Ramlan: Pemerintah & DPR Punya Andil Pelanggaran di KPU
Rabu, 15 Mar 2006 15:06 WIB
Jakarta - Pemerintah dan DPR RI punya andil mendorong terjadinya kasus-kasus pelanggaran prosedur pengadaan logistik Pemilu 2004 yang berujung dipidanakannya beberapa orang jajaran KPU. Pernyataan tersebut disampaikan Wakil Ketua KPU Ramlan Surbakti langsung pada Presiden SBY dalam pertemuan keduanya di Kantor Presiden, Jalan Veteran, Jakarta Pusat, Rabu (15/3/2006). "Kata kuncinya adalah keterlambatan UU yang merupakan produk pemerintah dan DPR. Ini di luar kendali anggota dan sekjen KPU," ujarnya pada wartawan. Ramlan memaparkan, DPR baru mengesahkan UU No 12/2003 tentang Pemilu pada Maret 2003, sedangkan pemilihan bagi anggota legislatif harus dilaksanakan April 2004. Maka untuk mengoptimalkan minimnya waktu persiapan, tidak semua prosedur pengadaaan logistik dalam Keppres No 80/2003 dapat dipenuhi. "Tapi parameter yang digunakan (dalam proses hukum terhadap jajaran KPU) bukan situasi abnormal yang kita hadapi, tapi situasi normal.
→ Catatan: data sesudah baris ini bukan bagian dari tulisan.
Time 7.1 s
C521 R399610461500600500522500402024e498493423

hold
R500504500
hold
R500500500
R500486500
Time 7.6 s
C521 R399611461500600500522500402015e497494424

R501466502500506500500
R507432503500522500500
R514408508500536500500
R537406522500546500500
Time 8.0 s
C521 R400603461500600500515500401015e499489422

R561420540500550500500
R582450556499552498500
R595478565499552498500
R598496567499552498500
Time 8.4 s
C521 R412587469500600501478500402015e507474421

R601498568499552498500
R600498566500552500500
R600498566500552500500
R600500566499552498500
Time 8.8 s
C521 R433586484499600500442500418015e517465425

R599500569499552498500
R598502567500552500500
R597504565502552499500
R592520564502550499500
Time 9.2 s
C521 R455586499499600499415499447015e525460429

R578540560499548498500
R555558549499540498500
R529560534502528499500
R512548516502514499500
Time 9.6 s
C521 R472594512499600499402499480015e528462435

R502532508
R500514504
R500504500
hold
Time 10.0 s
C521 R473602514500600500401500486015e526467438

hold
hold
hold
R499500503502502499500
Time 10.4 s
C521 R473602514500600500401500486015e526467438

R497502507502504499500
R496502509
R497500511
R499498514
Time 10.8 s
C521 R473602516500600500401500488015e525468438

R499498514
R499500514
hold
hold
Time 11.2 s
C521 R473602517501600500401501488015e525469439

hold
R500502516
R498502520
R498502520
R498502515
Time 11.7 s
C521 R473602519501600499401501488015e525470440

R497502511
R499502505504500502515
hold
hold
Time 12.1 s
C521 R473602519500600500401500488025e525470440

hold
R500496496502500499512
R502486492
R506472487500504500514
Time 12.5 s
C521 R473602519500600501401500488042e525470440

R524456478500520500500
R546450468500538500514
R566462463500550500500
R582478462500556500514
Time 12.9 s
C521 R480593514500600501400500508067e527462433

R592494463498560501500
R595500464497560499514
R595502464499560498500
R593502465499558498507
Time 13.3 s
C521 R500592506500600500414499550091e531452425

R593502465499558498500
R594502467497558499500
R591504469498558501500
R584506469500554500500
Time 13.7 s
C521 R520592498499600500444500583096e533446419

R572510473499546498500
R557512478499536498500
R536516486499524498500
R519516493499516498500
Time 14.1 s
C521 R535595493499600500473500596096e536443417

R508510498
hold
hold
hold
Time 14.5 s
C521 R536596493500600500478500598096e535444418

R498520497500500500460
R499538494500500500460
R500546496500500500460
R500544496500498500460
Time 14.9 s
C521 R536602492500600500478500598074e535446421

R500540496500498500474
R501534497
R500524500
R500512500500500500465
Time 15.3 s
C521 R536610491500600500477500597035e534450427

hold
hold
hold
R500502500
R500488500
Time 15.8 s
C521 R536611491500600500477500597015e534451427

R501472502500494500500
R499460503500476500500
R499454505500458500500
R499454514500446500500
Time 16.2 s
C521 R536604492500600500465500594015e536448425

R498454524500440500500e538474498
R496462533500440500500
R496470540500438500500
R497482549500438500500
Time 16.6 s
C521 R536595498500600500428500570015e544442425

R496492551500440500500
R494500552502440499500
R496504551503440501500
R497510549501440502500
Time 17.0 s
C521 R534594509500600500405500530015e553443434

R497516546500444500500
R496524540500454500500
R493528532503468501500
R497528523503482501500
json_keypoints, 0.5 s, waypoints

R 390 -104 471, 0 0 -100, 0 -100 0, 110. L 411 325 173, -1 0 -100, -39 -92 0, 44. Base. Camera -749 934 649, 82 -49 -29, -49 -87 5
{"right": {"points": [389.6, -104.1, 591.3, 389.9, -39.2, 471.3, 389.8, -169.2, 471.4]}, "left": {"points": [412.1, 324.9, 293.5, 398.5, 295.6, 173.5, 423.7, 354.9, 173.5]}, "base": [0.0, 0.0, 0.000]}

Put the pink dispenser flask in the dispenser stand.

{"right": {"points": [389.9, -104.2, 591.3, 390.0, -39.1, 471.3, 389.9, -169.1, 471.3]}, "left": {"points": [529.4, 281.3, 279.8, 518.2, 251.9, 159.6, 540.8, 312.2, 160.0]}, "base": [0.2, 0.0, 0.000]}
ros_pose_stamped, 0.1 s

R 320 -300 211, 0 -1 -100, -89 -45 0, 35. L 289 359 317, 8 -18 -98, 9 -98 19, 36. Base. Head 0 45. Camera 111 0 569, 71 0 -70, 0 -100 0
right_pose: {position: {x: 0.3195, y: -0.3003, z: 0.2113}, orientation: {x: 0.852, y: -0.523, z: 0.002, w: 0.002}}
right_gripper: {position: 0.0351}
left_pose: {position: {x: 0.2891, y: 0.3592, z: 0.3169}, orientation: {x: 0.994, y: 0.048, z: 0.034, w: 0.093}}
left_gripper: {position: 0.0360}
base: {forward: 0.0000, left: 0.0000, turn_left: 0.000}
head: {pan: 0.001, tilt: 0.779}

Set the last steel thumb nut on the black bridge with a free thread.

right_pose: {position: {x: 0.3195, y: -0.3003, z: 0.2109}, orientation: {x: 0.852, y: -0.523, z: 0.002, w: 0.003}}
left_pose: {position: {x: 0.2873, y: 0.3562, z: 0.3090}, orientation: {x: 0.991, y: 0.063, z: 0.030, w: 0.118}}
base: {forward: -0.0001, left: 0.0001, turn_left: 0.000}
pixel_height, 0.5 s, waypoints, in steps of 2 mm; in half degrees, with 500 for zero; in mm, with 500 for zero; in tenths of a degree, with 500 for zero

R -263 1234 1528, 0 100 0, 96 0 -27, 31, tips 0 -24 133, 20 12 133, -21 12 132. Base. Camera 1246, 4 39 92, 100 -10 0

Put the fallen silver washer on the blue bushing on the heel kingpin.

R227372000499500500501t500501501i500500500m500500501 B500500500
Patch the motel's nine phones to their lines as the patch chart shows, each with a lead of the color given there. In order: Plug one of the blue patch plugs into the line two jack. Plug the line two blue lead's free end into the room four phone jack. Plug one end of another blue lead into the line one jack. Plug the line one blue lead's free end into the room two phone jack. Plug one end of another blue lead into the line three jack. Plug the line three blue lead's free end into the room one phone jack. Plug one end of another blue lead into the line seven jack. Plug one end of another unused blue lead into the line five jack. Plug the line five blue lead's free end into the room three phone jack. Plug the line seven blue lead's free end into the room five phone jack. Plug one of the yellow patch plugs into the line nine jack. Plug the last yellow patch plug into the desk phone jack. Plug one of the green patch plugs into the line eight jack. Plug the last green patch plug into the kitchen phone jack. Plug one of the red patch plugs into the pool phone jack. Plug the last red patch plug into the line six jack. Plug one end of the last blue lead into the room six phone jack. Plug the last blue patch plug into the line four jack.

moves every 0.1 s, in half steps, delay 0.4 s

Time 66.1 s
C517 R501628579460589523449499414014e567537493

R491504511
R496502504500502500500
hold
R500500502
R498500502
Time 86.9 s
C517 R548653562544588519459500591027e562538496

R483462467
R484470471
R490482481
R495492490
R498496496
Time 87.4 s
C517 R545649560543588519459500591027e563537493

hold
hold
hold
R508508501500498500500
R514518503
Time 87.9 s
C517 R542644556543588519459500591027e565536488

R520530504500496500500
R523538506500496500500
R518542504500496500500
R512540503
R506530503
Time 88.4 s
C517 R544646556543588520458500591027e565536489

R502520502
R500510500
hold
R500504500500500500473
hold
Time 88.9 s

Tidak pernah kami terpikir Keppres No 80/2003 sedemikian sakral dibanding risiko KPU tidak mampu melaksanakan Pemilu yang merupakan amanat UUD '45," urainya. Lebih lanjut guru besar Universitas Airlangga ini berharap agar masalah keterbatasan waktu menjadi pelajaran berharga untuk pelaksanaan Pemilu 2009. Begitu juga tentang hukum dan aturan perundangannya jangan sampai bertabrakan satu sama lain. Sehingga KPU mendatang punya cukup waktu melalukan persiapan pelaksanaan Pemilu yang jauh lebih baik. Seperti mempersiapkan sistem yang lebih sederhana tapi handal, serta penataan personel organisasi yang kompeten. "Ini semua adalah kelemahan dalam penyelenggaraan Pemilu 2004," ungkap Ramlan.